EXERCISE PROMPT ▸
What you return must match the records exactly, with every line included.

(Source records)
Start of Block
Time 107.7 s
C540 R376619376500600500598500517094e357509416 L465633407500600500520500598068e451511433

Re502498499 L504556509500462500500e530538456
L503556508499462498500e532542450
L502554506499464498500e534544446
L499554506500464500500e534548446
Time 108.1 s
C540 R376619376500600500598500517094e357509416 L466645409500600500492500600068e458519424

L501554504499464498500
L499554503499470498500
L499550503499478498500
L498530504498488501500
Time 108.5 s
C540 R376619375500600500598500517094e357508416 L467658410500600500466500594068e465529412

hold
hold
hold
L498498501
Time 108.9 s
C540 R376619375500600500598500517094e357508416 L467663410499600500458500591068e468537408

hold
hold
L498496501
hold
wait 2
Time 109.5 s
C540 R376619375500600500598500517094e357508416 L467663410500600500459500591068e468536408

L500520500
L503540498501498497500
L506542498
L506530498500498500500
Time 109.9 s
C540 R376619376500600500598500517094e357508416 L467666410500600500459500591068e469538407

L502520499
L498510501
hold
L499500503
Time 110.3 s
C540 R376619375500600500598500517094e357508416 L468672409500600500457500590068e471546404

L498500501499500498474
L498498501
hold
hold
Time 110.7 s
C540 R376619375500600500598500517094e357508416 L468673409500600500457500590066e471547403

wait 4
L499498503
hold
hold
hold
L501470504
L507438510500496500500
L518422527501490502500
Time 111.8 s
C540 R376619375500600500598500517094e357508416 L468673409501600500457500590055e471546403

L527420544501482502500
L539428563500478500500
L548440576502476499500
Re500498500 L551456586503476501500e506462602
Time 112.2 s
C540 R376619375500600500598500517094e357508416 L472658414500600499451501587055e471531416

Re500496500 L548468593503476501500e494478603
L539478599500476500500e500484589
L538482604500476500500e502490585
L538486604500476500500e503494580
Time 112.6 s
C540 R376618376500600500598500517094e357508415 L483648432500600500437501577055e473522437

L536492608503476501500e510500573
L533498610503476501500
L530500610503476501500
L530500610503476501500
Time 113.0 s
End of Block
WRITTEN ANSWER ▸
Time 107.7 s
C540 R376619376500600500598500517094e357509416 L465633407500600500520500598068e451511433

Re502498499 L504556509500462500500e530538456
L503556508499462498500e532542450
L502554506499464498500e534544446
L499554506500464500500e534548446
Time 108.1 s
C540 R376619376500600500598500517094e357509416 L466645409500600500492500600068e458519424

L501554504499464498500
L499554503499470498500
L499550503499478498500
L498530504498488501500
Time 108.5 s
C540 R376619375500600500598500517094e357508416 L467658410500600500466500594068e465529412

hold
hold
hold
L498498501
Time 108.9 s
C540 R376619375500600500598500517094e357508416 L467663410499600500458500591068e468537408

hold
hold
L498496501
hold
wait 2
Time 109.5 s
C540 R376619375500600500598500517094e357508416 L467663410500600500459500591068e468536408

L500520500
L503540498501498497500
L506542498
L506530498500498500500
Time 109.9 s
C540 R376619376500600500598500517094e357508416 L467666410500600500459500591068e469538407

L502520499
L498510501
hold
L499500503
Time 110.3 s
C540 R376619375500600500598500517094e357508416 L468672409500600500457500590068e471546404

L498500501499500498474
L498498501
hold
hold
Time 110.7 s
C540 R376619375500600500598500517094e357508416 L468673409500600500457500590066e471547403

wait 4
L499498503
hold
hold
hold
L501470504
L507438510500496500500
L518422527501490502500
Time 111.8 s
C540 R376619375500600500598500517094e357508416 L468673409501600500457500590055e471546403

L527420544501482502500
L539428563500478500500
L548440576502476499500
Re500498500 L551456586503476501500e506462602
Time 112.2 s
C540 R376619375500600500598500517094e357508416 L472658414500600499451501587055e471531416

Re500496500 L548468593503476501500e494478603
L539478599500476500500e500484589
L538482604500476500500e502490585
L538486604500476500500e503494580
Time 112.6 s
C540 R376618376500600500598500517094e357508415 L483648432500600500437501577055e473522437

L536492608503476501500e510500573
L533498610503476501500
L530500610503476501500
L530500610503476501500
Time 113.0 s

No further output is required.